The basic idea of these trackers is to use the current DOA position, and accumulated knowledge of previous DOA positions to estimate the future DOA position. The implementation of one such algorithm for tracking multiple, unknown number of sound sources using particle filter is made publicly available here. Specifically, this repository presents how to use the Rao-Blackwellized particle filtering for tracking unknown number of 2D targets proposed by Simo Särkkä et. al., the original documentation for the method can be read here.
Deep learning (DNN) based sound event tracking
The basic idea behind the Kalman and particle filters is identical to that of recurrent neural networks, i.e., the current DOA output is influenced by both current and previous DOA inputs. So recurrent layers such as gated recurrent units (GRU) or long short-term memory (LSTM) are an ideal DNN-based replacement for these traditional trackers. If you want to read a more theoretical paper on the relationship between the traditional trackers and RNNs you can refer to this article.
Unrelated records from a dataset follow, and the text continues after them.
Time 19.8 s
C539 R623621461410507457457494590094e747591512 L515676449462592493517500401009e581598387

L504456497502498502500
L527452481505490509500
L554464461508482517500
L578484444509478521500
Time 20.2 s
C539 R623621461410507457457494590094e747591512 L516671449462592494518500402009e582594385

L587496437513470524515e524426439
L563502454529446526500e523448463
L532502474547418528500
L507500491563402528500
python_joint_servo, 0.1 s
So ideally, any DNN-based DOA estimator that has recurrent layers as part of its architecture should easily be able to track the sound events when trained with dynamic scene datasets (consisting of moving sources). For instance, we trained the regression-based DOA estimation method SELDnet that consists of the recurrent layers with a dynamic scene dataset, and the results are as shown in the figure above. We can observe that the tracking performance between the center sub-plot showing the results of SELDnet and the bottom sub-plot showing the results of the traditional particle-filter based tracking are comparable. The green lines in the illustration are the reference trajectories, and red lines are the estimated trajectories. However, the key difference is that the SELDnet infers the number of active sources directly from the input acoustic features and does not use the number of active sources knowledge that the MUSIC+particle filter approach employs. The implementation of SELDnet and the corresponding dynamic scene datasets are made publicly available here.
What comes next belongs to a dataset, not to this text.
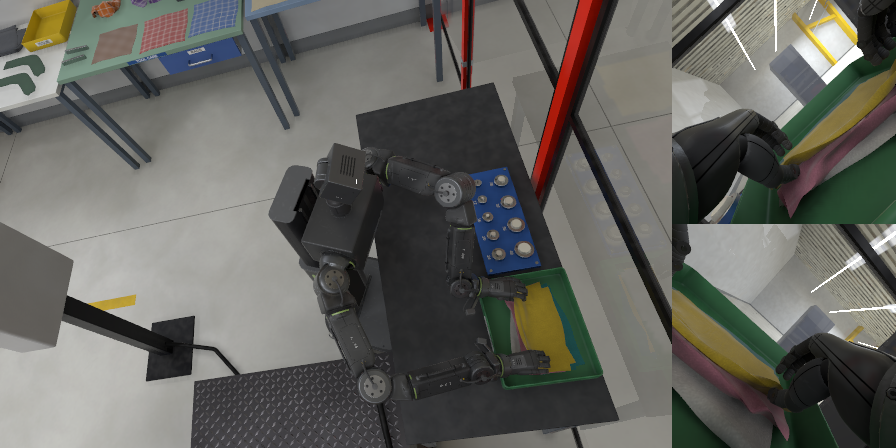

Further, both the Kalman and particle filters require the specific knowledge of the sound scene such as the spatial distribution of sound events, their respective velocity ranges when active, and their probability of birth and death. Such concepts are not explicitly modelled in the recurrent layers, rather they learn equivalent information directly from the input acoustic features and corresponding target outputs in the development dataset. In fact, recurrent layers have been shown to work as generic trackers that can learn temporal associations of the target source from any sequential input features. Unlike the particle filters that only work with conceptual representations such as frame-wise multiple DOAs for tracking, the recurrent layers work seamlessly with both conceptual and acoustic features. Further, the recurrent layers do not need complicated task-specific tracker- or feature-engineering that is required by the traditional trackers.